Modification of the amino groups of the uridine analogues
The 5-methyleneaminouridine residues in the 5S rRNA T7 transcripts (see above) were modified with the N-hydroxysuccinimide ester of 4-[3-(trifluoromethyl)-3H-diazirin-3-yl]-benzoic acid (see Fig. 1) exactly as previously described (17). Corresponding modification of the 2[prime]-amino-2[prime]-deoxyuridine residues was carried out by a method similar to that described by Sigurdsson et al. (18). For this purpose the 5S rRNA transcript was dissolved in 5 µl 100 mM sodium borate buffer, pH 8.6, and mixed with 5 µl 50 mM 4-[3-(trifluoromethyl)-3H-diazirin-3-yl]benzyl isothiocyanate (above) in dimethyl formamide. The mixture was incubated for 24 h at room temperature. In order to monitor efficiency of the modification reactions, as well as incorporation of the 5-methyleneaminouridine and 2[prime]-amino-2[prime]-deoxyuridine residues into 5S rRNA transcripts, small scale transcriptions were made in the presence of [[alpha]-32P]ATP. The transcripts were digested with ribonuclease T2 using the procedure of Zwieb and Brimacombe (24) and the mononucleotide digestion products separated by two-dimensional thin layer chromatography on PEI-cellulose plates, using the `double-digestion' solvent system of Volkaert and Fiers (25).

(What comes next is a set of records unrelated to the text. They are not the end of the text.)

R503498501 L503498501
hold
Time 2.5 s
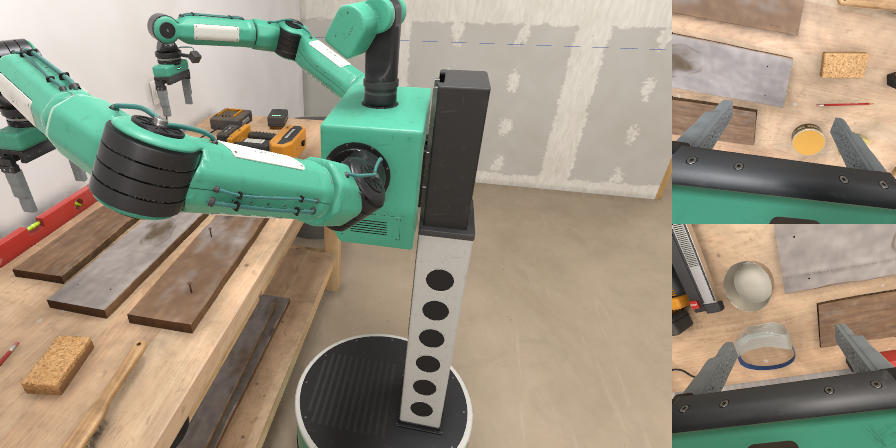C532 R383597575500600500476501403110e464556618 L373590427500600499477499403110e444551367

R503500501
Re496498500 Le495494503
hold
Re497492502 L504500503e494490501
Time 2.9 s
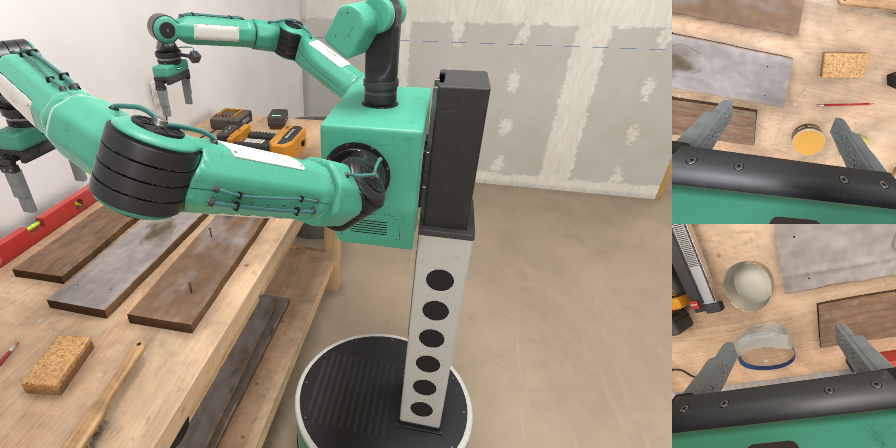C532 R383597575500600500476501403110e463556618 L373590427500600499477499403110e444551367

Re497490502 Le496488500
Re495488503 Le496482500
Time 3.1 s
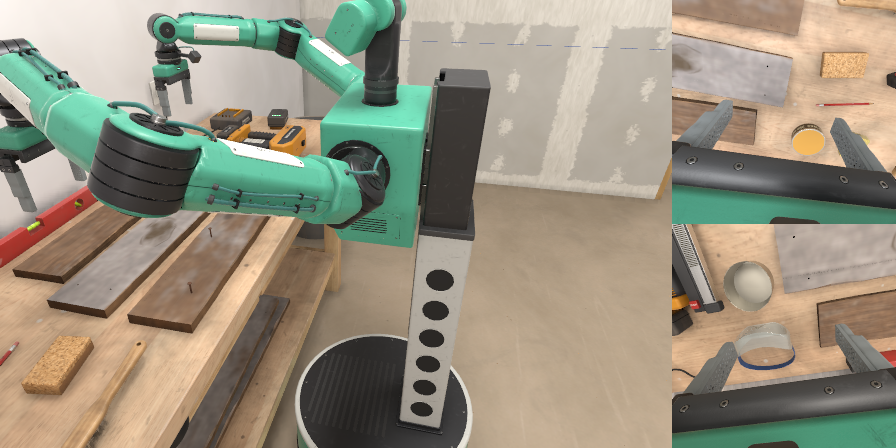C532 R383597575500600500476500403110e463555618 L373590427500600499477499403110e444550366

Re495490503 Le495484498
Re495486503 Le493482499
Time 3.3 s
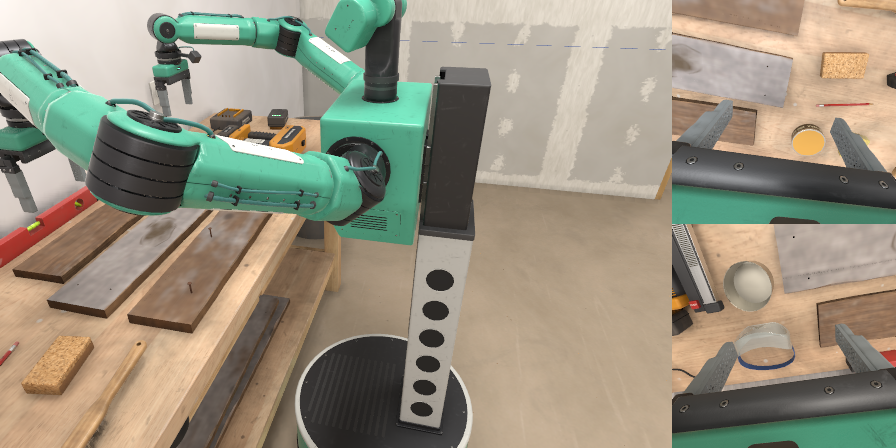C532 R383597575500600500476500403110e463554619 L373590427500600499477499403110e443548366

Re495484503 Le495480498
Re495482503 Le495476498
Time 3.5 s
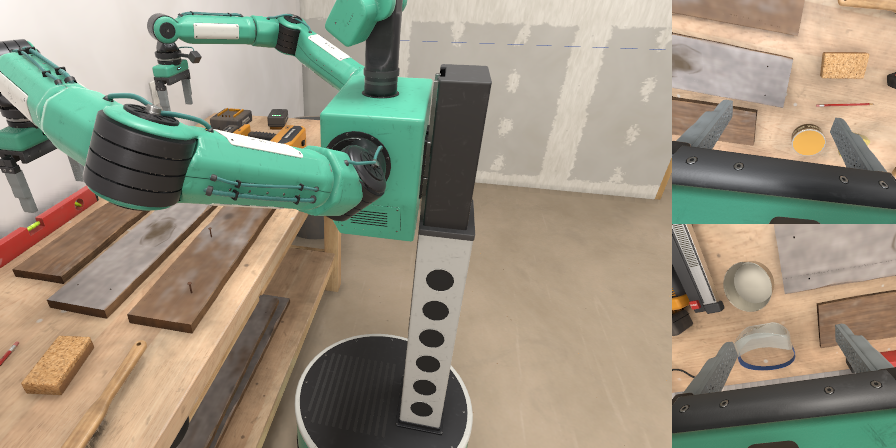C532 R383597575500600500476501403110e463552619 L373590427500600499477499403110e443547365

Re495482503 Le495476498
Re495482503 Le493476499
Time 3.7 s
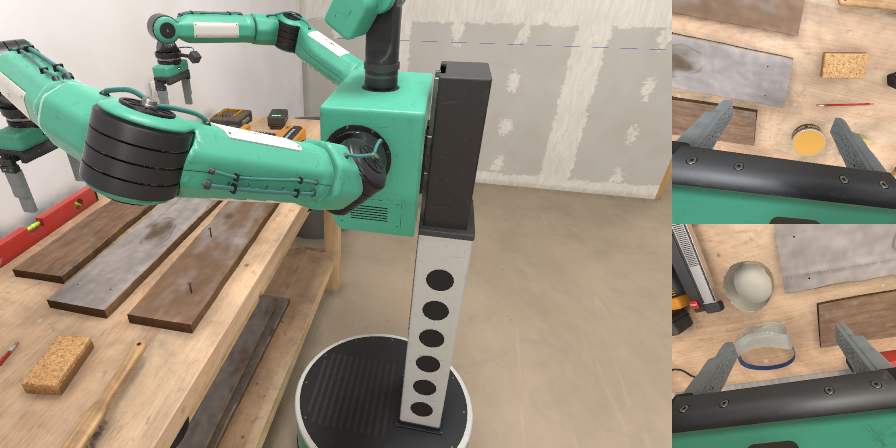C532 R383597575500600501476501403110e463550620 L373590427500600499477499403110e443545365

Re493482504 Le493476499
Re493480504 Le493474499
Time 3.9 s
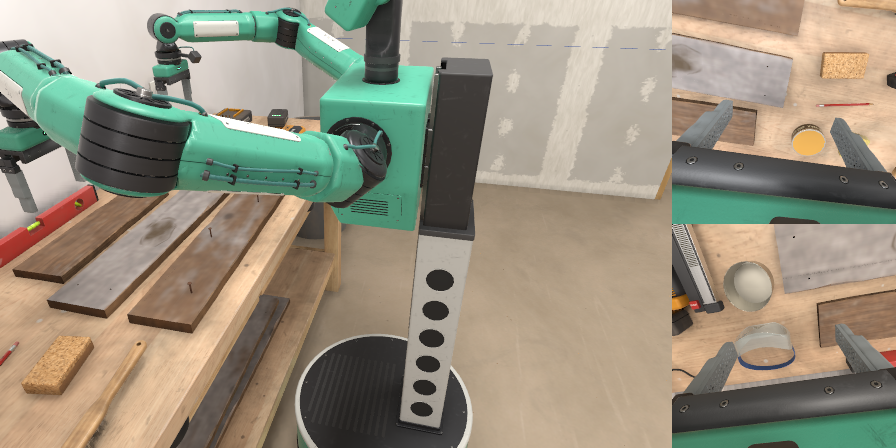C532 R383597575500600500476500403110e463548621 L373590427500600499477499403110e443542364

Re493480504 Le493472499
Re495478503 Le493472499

Reconstitution, UV irradiation and cross-link site analysis
Modified 5S rRNA was reconstituted into 50S subunits or 70S ribosomes exactly as described previously (15,16). The subsequent steps, including cross-linking by UV irradiation at 350 nm, isolation of 23S rRNA cross-linked to 5S rRNA by sucrose gradient centrifugation and localization of the cross-link sites by ribonuclease H digestion, primer extension analysis and ribonuclease T1 fingerprinting were also carried out exactly as before (15,16).
RESULTS
5-Methyleneaminouridine or 2[prime]-amino-2[prime]-deoxyuridine were randomly incorporated into E.coli 5S rRNA by T7 transcription in the presence of the corresponding nucleoside 5[prime]-triphosphates and [[alpha]-32P]UTP. As in our previous experiments (15,16), the 5S rRNA sequence was slightly altered in that residue U1 was changed to G, A119 to C and U120 was deleted. These mutations were introduced in order to create a T7 initiation site as well a NaeI cleavage site and have no influence on reconstitution or functional activity of the 50S subunits (15,16). After incorporation into 5S rRNA the 5-methyleneaminouridine residues were modified by treatment with the N-hydroxysuccinimide ester of 4-[3-(trifluoromethyl)-3H-diazirin-3-yl]benzoic acid [often called 4-(trifluoromethyl diazirino)benzoic acid (19)] as before (17). In the case of the 2[prime]-amino-2[prime]-deoxyuridine residues the modification was made with 4-[3-(trifluoromethyl)-3H-diazirin-3-yl]benzyl isothiocyanate (see Materials and Methods), since the 2[prime]-amino derivatives of nucleotides are known (18) to be rather unreactive towards N-hydroxysuccinimide esters. Figure 1 shows the two modified uridine compounds together with their diazirine derivatives, which we refer to as the 2[prime]-aminoribose (Fig. 1A) and the 5-methyleneamino (Fig. 1B) derivatives respectively.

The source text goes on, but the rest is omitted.